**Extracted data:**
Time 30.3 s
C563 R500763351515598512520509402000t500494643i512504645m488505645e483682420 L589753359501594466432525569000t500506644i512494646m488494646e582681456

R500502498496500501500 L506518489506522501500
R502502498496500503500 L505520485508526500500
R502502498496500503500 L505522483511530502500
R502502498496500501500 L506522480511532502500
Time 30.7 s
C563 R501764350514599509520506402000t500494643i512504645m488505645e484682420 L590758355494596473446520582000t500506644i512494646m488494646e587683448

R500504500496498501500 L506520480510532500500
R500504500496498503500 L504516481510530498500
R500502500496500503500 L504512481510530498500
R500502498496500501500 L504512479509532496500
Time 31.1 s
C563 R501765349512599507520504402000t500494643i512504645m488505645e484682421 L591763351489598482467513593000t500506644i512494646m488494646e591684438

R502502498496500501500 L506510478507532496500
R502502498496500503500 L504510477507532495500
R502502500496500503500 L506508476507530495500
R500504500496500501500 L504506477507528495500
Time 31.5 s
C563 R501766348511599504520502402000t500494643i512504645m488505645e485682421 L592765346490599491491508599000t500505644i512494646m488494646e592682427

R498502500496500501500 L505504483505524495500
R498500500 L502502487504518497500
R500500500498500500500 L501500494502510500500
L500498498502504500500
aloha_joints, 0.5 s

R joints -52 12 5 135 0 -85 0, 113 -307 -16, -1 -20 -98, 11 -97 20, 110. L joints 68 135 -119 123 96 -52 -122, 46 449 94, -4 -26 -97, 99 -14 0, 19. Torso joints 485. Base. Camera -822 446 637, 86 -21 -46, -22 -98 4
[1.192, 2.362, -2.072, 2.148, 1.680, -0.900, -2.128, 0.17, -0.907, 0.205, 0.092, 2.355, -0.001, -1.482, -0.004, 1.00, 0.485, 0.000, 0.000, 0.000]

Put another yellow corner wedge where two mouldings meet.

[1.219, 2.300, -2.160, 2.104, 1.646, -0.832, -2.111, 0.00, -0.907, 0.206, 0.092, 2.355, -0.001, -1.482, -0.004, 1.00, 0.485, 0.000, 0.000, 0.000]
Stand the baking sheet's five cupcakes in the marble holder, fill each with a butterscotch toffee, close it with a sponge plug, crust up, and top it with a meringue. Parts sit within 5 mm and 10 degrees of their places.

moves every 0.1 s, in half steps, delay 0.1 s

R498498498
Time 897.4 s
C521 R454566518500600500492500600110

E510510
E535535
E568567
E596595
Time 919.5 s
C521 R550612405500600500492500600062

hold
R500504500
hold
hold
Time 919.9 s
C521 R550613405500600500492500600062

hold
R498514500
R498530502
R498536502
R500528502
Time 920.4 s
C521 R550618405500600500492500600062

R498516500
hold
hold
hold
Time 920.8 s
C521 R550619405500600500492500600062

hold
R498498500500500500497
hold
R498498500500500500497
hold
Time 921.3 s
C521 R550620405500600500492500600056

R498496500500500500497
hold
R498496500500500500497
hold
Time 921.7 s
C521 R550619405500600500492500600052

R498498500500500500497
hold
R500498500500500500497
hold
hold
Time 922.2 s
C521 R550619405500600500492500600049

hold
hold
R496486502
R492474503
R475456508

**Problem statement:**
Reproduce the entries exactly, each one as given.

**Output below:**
Time 30.3 s
C563 R500763351515598512520509402000t500494643i512504645m488505645e483682420 L589753359501594466432525569000t500506644i512494646m488494646e582681456

R500502498496500501500 L506518489506522501500
R502502498496500503500 L505520485508526500500
R502502498496500503500 L505522483511530502500
R502502498496500501500 L506522480511532502500
Time 30.7 s
C563 R501764350514599509520506402000t500494643i512504645m488505645e484682420 L590758355494596473446520582000t500506644i512494646m488494646e587683448

R500504500496498501500 L506520480510532500500
R500504500496498503500 L504516481510530498500
R500502500496500503500 L504512481510530498500
R500502498496500501500 L504512479509532496500
Time 31.1 s
C563 R501765349512599507520504402000t500494643i512504645m488505645e484682421 L591763351489598482467513593000t500506644i512494646m488494646e591684438

R502502498496500501500 L506510478507532496500
R502502498496500503500 L504510477507532495500
R502502500496500503500 L506508476507530495500
R500504500496500501500 L504506477507528495500
Time 31.5 s
C563 R501766348511599504520502402000t500494643i512504645m488505645e485682421 L592765346490599491491508599000t500505644i512494646m488494646e592682427

R498502500496500501500 L505504483505524495500
R498500500 L502502487504518497500
R500500500498500500500 L501500494502510500500
L500498498502504500500
aloha_joints, 0.5 s

R joints -52 12 5 135 0 -85 0, 113 -307 -16, -1 -20 -98, 11 -97 20, 110. L joints 68 135 -119 123 96 -52 -122, 46 449 94, -4 -26 -97, 99 -14 0, 19. Torso joints 485. Base. Camera -822 446 637, 86 -21 -46, -22 -98 4
[1.192, 2.362, -2.072, 2.148, 1.680, -0.900, -2.128, 0.17, -0.907, 0.205, 0.092, 2.355, -0.001, -1.482, -0.004, 1.00, 0.485, 0.000, 0.000, 0.000]

Put another yellow corner wedge where two mouldings meet.

[1.219, 2.300, -2.160, 2.104, 1.646, -0.832, -2.111, 0.00, -0.907, 0.206, 0.092, 2.355, -0.001, -1.482, -0.004, 1.00, 0.485, 0.000, 0.000, 0.000]
Stand the baking sheet's five cupcakes in the marble holder, fill each with a butterscotch toffee, close it with a sponge plug, crust up, and top it with a meringue. Parts sit within 5 mm and 10 degrees of their places.

moves every 0.1 s, in half steps, delay 0.1 s

R498498498
Time 897.4 s
C521 R454566518500600500492500600110

E510510
E535535
E568567
E596595
Time 919.5 s
C521 R550612405500600500492500600062

hold
R500504500
hold
hold
Time 919.9 s
C521 R550613405500600500492500600062

hold
R498514500
R498530502
R498536502
R500528502
Time 920.4 s
C521 R550618405500600500492500600062

R498516500
hold
hold
hold
Time 920.8 s
C521 R550619405500600500492500600062

hold
R498498500500500500497
hold
R498498500500500500497
hold
Time 921.3 s
C521 R550620405500600500492500600056

R498496500500500500497
hold
R498496500500500500497
hold
Time 921.7 s
C521 R550619405500600500492500600052

R498498500500500500497
hold
R500498500500500500497
hold
hold
Time 922.2 s
C521 R550619405500600500492500600049

hold
hold
R496486502
R492474503
R475456508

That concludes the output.